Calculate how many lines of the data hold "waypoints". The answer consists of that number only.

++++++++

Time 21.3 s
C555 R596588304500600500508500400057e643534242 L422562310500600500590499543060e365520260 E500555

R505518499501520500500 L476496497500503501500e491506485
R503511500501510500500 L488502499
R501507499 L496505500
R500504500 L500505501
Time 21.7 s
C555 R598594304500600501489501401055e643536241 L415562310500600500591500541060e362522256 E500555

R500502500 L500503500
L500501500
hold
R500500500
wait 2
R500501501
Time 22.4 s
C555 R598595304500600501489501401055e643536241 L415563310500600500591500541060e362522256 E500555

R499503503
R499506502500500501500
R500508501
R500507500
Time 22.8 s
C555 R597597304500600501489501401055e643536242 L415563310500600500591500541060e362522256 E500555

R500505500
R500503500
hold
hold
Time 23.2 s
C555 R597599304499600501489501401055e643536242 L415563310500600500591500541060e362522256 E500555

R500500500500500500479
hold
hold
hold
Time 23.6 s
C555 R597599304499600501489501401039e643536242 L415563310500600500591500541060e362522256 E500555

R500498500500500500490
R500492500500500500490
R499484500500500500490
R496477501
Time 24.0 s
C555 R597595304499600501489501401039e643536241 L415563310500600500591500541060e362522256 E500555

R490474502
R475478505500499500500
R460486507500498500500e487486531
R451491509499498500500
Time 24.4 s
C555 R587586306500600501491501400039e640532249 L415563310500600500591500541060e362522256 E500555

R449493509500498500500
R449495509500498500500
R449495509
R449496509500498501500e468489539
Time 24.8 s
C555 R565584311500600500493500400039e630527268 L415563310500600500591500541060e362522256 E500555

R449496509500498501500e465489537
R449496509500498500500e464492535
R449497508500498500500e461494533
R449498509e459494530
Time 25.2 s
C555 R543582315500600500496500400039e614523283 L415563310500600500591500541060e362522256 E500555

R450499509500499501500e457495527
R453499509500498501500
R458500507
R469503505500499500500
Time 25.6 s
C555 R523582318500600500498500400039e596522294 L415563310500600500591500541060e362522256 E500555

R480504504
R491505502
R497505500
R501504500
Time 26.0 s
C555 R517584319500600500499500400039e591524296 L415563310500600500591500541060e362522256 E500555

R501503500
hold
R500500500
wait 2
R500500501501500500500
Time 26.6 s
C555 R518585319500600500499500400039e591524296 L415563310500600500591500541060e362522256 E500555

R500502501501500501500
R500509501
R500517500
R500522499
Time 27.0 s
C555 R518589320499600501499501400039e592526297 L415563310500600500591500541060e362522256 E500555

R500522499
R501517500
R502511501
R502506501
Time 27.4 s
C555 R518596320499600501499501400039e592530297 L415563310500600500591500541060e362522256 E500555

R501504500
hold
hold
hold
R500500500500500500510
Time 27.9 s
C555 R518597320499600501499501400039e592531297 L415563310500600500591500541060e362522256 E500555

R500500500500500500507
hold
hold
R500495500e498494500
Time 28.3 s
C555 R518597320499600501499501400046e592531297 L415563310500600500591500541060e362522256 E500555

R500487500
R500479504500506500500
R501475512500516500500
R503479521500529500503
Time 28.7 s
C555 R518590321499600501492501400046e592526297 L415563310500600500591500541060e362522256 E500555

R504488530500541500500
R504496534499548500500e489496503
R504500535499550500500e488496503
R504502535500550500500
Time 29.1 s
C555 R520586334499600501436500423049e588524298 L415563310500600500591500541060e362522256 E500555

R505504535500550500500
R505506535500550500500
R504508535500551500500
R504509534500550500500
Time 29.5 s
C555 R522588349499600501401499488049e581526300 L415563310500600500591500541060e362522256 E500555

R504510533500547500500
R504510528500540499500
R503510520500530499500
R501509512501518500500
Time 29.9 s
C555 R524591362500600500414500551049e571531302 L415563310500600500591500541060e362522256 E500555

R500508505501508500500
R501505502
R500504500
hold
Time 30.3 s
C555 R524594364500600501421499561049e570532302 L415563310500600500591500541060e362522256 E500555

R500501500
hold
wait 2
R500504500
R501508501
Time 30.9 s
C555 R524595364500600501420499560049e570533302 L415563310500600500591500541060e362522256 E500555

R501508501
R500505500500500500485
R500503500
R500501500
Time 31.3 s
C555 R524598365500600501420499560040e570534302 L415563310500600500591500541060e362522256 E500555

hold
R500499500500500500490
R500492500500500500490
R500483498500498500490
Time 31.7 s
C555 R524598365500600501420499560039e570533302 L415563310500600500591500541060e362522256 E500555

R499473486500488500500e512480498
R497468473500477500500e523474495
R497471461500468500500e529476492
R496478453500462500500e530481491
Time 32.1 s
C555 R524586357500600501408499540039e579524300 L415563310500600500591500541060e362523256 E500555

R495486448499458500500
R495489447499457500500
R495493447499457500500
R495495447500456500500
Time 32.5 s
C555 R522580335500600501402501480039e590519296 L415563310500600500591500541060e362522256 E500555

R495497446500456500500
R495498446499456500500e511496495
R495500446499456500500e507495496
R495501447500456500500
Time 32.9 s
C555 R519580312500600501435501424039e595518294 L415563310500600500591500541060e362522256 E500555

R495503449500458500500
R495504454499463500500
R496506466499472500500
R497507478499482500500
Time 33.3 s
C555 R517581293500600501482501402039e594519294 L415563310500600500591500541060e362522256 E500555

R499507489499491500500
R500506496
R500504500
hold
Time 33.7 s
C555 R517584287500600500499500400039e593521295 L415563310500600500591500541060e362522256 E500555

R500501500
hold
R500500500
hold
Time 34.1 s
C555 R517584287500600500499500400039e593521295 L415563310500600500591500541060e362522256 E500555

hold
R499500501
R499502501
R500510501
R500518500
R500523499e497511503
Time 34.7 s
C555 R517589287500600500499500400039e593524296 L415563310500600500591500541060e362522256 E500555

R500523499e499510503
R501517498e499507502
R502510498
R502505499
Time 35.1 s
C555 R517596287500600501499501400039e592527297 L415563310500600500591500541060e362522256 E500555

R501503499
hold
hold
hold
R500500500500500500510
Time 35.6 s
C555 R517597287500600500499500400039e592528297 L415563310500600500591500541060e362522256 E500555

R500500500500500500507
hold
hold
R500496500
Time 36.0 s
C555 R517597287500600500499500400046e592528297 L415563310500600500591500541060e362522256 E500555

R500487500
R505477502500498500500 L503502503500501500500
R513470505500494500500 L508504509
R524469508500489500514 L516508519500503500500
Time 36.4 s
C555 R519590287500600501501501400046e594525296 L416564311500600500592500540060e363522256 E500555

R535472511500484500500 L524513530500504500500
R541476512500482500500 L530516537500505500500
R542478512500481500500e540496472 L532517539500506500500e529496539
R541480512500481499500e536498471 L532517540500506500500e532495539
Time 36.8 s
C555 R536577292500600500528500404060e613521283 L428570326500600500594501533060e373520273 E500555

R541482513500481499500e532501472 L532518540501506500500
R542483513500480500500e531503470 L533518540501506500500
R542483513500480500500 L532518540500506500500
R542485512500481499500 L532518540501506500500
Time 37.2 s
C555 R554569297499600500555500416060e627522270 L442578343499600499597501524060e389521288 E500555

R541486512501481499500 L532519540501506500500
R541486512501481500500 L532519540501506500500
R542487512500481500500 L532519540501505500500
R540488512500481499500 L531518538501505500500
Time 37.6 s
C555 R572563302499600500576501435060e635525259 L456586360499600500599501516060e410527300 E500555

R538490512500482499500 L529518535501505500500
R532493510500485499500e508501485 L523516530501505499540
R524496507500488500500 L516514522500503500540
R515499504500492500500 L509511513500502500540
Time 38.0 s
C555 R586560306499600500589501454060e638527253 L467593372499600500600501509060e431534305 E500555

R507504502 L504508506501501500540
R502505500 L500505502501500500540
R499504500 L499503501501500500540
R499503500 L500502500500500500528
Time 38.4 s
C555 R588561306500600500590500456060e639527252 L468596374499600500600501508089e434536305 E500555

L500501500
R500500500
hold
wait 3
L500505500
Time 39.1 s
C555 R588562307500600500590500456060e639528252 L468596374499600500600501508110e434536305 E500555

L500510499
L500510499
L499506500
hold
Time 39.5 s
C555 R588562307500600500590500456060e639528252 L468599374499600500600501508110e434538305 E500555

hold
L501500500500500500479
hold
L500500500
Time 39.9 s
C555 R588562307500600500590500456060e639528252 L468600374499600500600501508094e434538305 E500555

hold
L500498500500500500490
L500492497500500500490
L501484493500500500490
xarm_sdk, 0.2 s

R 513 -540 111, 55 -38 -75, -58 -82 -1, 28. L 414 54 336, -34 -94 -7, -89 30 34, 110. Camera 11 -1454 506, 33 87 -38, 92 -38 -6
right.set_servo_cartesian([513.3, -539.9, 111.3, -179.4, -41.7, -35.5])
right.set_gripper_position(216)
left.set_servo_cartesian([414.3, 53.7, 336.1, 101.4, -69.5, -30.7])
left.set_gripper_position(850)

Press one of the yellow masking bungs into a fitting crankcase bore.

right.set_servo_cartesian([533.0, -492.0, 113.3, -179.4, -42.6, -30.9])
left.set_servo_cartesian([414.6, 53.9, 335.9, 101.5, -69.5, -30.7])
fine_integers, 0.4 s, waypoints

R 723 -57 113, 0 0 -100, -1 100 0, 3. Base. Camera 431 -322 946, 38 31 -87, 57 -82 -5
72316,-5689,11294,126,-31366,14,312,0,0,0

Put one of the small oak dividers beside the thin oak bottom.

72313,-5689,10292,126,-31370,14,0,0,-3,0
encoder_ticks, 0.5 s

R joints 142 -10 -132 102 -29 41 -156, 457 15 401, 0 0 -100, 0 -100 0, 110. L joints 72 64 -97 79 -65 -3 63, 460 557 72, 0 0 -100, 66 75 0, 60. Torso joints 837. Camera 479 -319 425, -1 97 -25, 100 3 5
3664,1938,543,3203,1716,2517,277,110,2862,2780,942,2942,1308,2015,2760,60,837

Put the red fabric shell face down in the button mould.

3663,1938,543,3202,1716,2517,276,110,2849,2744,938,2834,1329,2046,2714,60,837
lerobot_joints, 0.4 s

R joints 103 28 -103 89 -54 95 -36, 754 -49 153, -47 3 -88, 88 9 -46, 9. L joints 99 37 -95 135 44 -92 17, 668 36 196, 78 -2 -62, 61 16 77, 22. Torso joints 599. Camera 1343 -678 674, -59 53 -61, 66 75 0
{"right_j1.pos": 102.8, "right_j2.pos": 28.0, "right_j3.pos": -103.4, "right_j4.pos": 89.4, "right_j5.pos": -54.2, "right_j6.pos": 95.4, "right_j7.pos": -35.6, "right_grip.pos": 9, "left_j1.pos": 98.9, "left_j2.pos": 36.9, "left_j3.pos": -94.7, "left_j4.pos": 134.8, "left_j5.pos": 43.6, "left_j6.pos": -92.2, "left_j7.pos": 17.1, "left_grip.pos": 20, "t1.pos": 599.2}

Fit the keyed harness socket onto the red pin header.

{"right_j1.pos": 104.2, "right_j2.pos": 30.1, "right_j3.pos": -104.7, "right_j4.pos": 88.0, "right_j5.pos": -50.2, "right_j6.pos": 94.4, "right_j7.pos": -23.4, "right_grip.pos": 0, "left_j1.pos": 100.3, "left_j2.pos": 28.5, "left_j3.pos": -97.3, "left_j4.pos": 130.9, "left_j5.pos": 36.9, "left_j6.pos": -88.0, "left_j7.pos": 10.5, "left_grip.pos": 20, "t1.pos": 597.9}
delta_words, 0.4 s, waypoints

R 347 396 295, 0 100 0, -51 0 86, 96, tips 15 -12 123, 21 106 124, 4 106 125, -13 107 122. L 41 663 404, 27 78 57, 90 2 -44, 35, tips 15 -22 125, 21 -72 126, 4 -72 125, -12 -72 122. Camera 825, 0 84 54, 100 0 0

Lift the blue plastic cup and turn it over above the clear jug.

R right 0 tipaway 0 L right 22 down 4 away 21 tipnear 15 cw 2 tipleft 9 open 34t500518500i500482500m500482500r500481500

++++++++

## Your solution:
2